Ultimately, Fiasco is a company that manages to deliver both the honesty and the romance that theatre gives the audience when done well. Directors Noah Brody and Ben Steinfeld, along with vocal coach Jessie Austrian, take responsibility for bringing the play to life in a truthful way that captures all the majesty and nuance that constitutes Shakespeare's unique genius. In each of his plays--whether comedy or tragedy--we see profoundly human moments of success and failure, rapture and despair, beauty and squalor. The magic of their production is that the play contains hilarious and touching moments side-by-side and none of it seems forced or false.
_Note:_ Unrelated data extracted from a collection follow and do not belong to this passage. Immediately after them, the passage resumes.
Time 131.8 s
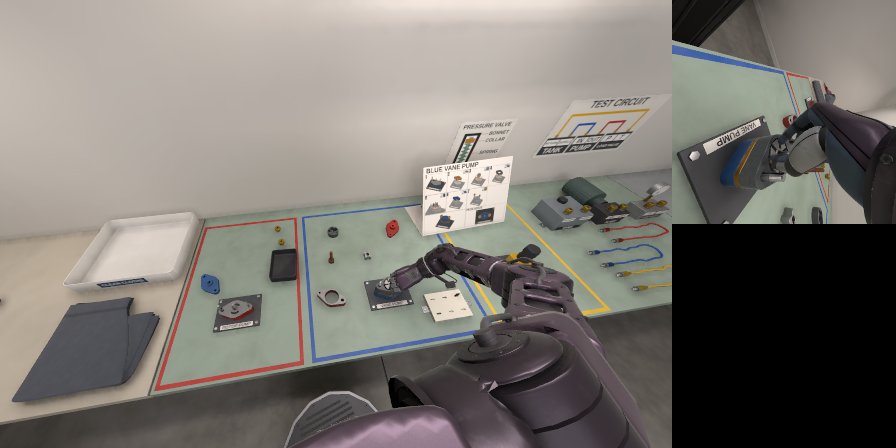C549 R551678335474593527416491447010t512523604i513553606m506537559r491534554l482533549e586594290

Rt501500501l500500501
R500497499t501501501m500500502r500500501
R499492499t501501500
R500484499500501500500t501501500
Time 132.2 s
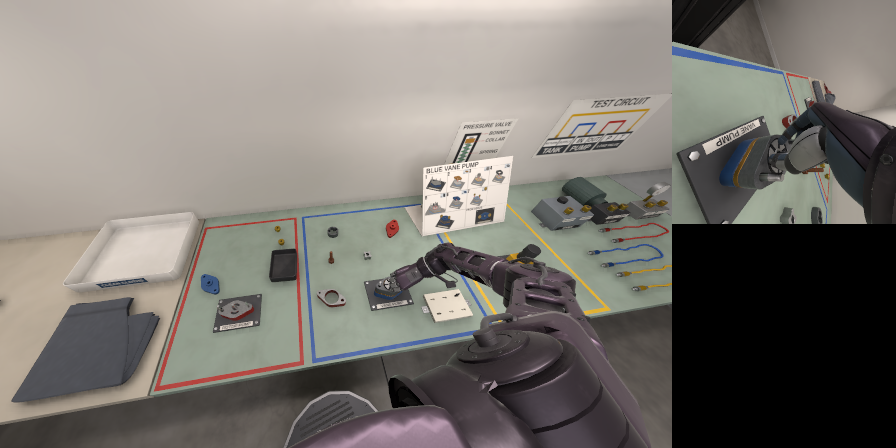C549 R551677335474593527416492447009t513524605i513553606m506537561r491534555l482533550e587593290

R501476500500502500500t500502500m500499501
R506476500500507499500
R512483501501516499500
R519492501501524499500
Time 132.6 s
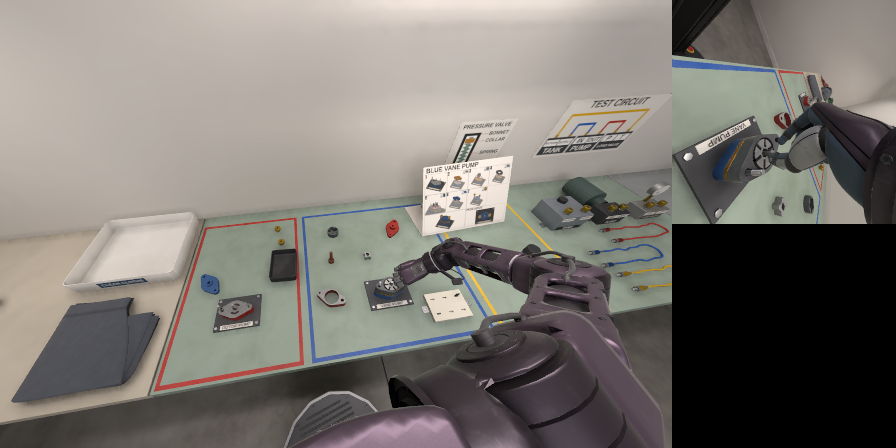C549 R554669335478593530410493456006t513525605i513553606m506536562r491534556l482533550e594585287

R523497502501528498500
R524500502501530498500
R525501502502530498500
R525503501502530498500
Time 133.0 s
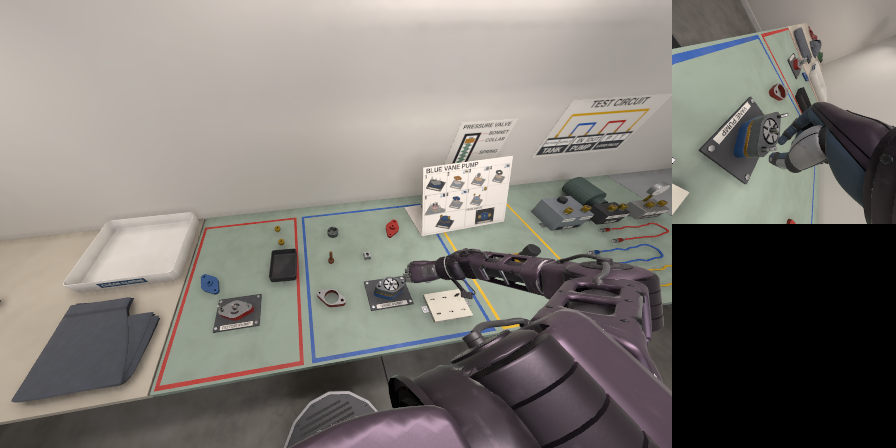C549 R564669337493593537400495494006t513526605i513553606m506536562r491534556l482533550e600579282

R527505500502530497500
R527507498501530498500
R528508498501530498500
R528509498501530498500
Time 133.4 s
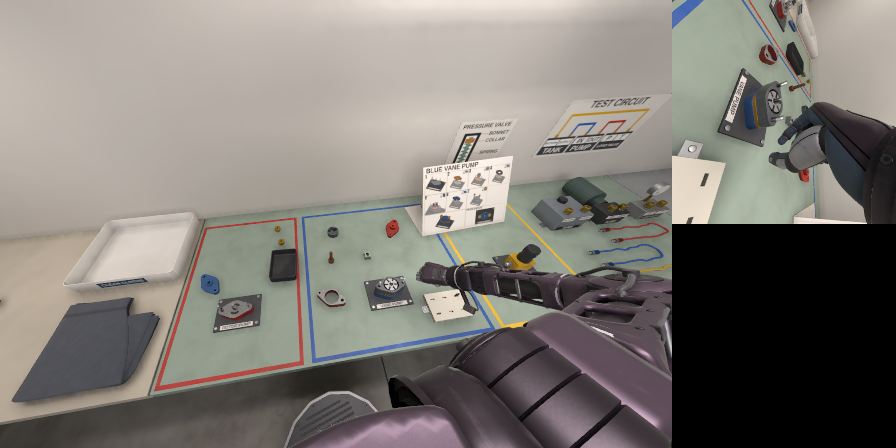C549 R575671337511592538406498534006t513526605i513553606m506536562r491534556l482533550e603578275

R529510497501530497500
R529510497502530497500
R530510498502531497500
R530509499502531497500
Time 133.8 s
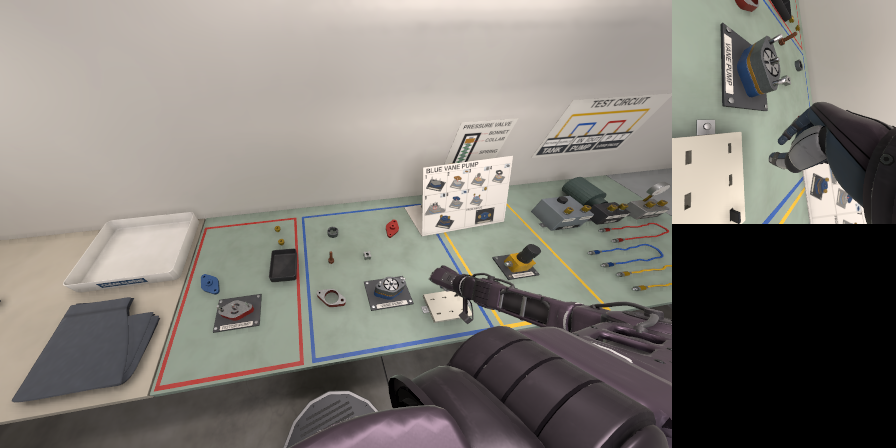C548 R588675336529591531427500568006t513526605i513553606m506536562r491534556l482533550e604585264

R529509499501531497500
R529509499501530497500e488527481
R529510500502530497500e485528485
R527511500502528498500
By focusing on the ensemble and using humans to do the storytelling, the company magnifies the humanity of the text. Ultimately, Fiasco make brilliant and moving theatre by showing immense respect for the material, the audience, and each other. They have rejected the ugly cynicism of the "art-as-product" attitude that dominates the commercial theatre in favor of a brand of unique joy that is in all too short supply today. More artists need to be willing to engage themselves and their art in such a bold way. Midtown should be so lucky.